Au cœur de cette dénonciation : une accumulation de pratiques jugées contraires aux règles démocratiques. La CPR pointe « des manquements graves et répétés », notamment dans la gestion des candidatures, le respect des délais légaux et l’égalité de traitement entre acteurs politiques. Pour la coalition, ces dérives « portent atteinte à l’État de droit et fragilisent la régularité du scrutin ».

Le ton se durcit davantage sur la question des candidatures. La CPR accuse les autorités électorales d’avoir procédé à des « rejets abusifs » de plusieurs listes du Bloc Libéral, qualifiés d’« arbitraires et juridiquement infondés ». Elle affirme que ces décisions ont été prises « sans notification régulière, sans base juridique solide et sans respect du principe du contradictoire », y voyant « une stratégie d’exclusion politique ».

Autre grief majeur : l’implication présumée de certains responsables publics dans des activités partisanes. La coalition dénonce « l’implication manifeste de certains responsables gouvernementaux, administratifs et territoriaux », estimant que cela viole le principe de neutralité et compromet l’égalité entre candidats.

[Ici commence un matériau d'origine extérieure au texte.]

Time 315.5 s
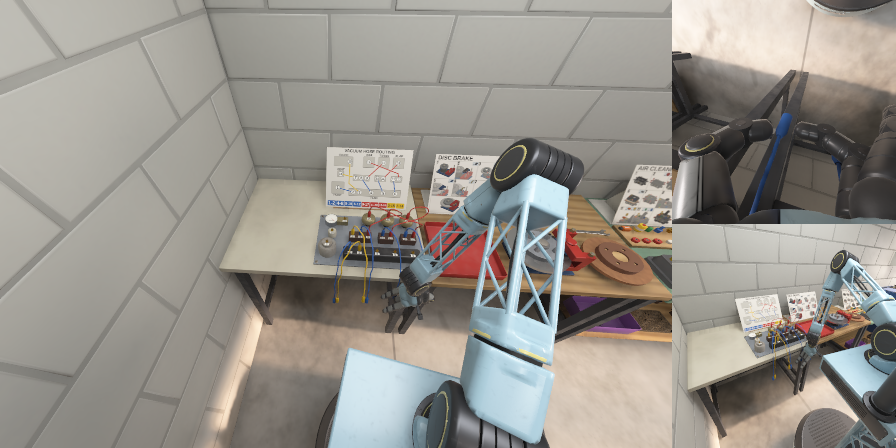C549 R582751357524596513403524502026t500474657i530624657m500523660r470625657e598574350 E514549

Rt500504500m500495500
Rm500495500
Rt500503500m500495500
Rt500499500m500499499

Face à ce qu’elle décrit comme une dérive du processus, la CPR exige « le respect strict du cadre légal » et réclame « la réintégration immédiate des listes de candidatures irrégulièrement rejetées ».

Mais au-delà des dénonciations, la coalition pose un ultimatum. Elle prévient que « si des mesures correctives urgentes et crédibles ne sont pas prises », elle se réserve le droit « d’en tirer toutes les conséquences », y compris un retrait pur et simple du processus électoral.

Une menace qui, à quelques semaines du scrutin, vient accentuer la pression sur les autorités et raviver les inquiétudes autour de la crédibilité des élections à venir.